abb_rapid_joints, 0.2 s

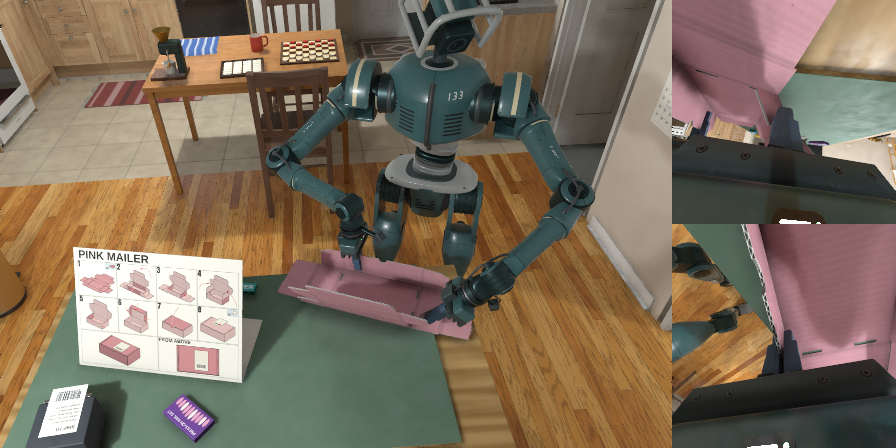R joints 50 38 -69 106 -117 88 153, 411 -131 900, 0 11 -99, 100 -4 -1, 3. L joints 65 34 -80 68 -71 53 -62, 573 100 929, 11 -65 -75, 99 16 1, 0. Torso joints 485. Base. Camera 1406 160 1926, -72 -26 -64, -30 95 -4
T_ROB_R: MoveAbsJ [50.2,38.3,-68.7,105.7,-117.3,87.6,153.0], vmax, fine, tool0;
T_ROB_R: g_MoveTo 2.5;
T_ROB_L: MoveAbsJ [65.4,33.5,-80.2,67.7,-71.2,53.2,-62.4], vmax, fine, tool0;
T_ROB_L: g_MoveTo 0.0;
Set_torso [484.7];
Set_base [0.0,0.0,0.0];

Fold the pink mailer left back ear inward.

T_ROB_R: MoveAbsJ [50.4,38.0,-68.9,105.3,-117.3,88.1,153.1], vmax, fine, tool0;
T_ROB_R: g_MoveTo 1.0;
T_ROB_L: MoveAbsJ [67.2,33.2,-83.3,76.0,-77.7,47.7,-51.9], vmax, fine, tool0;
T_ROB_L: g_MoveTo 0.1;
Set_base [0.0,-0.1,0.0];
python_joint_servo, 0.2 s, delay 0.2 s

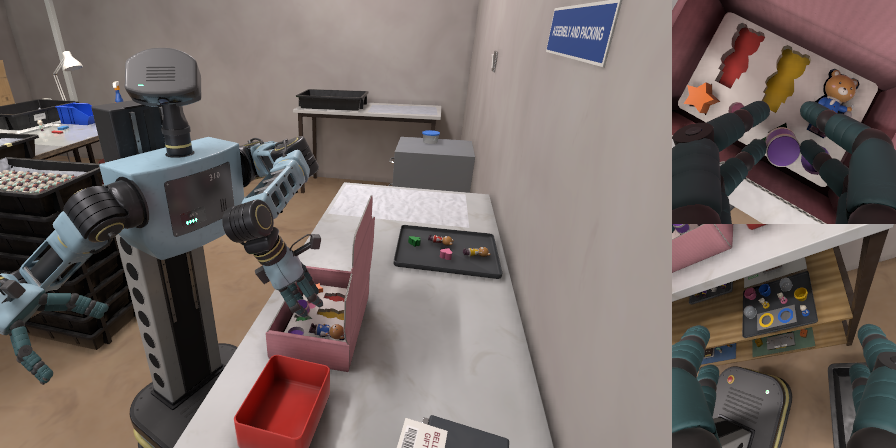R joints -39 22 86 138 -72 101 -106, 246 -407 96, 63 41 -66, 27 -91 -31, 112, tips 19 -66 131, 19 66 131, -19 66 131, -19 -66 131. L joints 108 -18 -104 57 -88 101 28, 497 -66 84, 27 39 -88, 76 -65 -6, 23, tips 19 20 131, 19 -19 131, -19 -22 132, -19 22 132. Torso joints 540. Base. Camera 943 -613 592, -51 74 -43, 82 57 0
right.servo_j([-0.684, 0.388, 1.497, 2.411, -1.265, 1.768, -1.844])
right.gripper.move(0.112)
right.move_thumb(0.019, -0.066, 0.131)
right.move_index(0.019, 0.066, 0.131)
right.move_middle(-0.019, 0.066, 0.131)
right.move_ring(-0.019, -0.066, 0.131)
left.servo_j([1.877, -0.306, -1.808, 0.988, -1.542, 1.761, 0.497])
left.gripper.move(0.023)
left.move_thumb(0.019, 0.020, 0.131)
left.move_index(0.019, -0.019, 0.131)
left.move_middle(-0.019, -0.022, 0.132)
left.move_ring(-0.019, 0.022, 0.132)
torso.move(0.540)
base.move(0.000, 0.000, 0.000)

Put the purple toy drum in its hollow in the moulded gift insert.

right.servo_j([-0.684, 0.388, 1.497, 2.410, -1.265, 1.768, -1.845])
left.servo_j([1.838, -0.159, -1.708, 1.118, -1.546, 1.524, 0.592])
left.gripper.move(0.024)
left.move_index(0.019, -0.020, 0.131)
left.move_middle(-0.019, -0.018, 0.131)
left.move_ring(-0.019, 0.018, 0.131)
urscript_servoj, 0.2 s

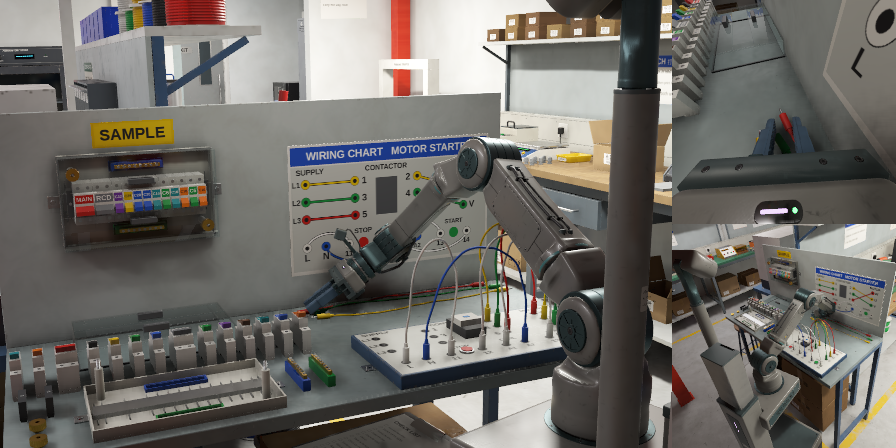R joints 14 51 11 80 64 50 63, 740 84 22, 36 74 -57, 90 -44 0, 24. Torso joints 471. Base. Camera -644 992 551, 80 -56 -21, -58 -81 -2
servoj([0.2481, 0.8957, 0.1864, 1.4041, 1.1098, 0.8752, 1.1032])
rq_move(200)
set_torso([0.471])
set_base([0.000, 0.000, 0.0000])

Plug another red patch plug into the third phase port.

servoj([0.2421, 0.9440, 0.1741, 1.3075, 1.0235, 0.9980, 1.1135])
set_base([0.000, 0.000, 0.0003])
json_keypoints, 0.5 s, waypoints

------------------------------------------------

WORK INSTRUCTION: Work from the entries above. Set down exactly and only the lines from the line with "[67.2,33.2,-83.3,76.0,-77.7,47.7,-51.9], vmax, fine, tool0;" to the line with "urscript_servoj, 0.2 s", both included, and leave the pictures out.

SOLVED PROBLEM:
T_ROB_L: MoveAbsJ [67.2,33.2,-83.3,76.0,-77.7,47.7,-51.9], vmax, fine, tool0;
T_ROB_L: g_MoveTo 0.1;
Set_base [0.0,-0.1,0.0];
python_joint_servo, 0.2 s, delay 0.2 s

R joints -39 22 86 138 -72 101 -106, 246 -407 96, 63 41 -66, 27 -91 -31, 112, tips 19 -66 131, 19 66 131, -19 66 131, -19 -66 131. L joints 108 -18 -104 57 -88 101 28, 497 -66 84, 27 39 -88, 76 -65 -6, 23, tips 19 20 131, 19 -19 131, -19 -22 132, -19 22 132. Torso joints 540. Base. Camera 943 -613 592, -51 74 -43, 82 57 0
right.servo_j([-0.684, 0.388, 1.497, 2.411, -1.265, 1.768, -1.844])
right.gripper.move(0.112)
right.move_thumb(0.019, -0.066, 0.131)
right.move_index(0.019, 0.066, 0.131)
right.move_middle(-0.019, 0.066, 0.131)
right.move_ring(-0.019, -0.066, 0.131)
left.servo_j([1.877, -0.306, -1.808, 0.988, -1.542, 1.761, 0.497])
left.gripper.move(0.023)
left.move_thumb(0.019, 0.020, 0.131)
left.move_index(0.019, -0.019, 0.131)
left.move_middle(-0.019, -0.022, 0.132)
left.move_ring(-0.019, 0.022, 0.132)
torso.move(0.540)
base.move(0.000, 0.000, 0.000)

Put the purple toy drum in its hollow in the moulded gift insert.

right.servo_j([-0.684, 0.388, 1.497, 2.410, -1.265, 1.768, -1.845])
left.servo_j([1.838, -0.159, -1.708, 1.118, -1.546, 1.524, 0.592])
left.gripper.move(0.024)
left.move_index(0.019, -0.020, 0.131)
left.move_middle(-0.019, -0.018, 0.131)
left.move_ring(-0.019, 0.018, 0.131)
urscript_servoj, 0.2 s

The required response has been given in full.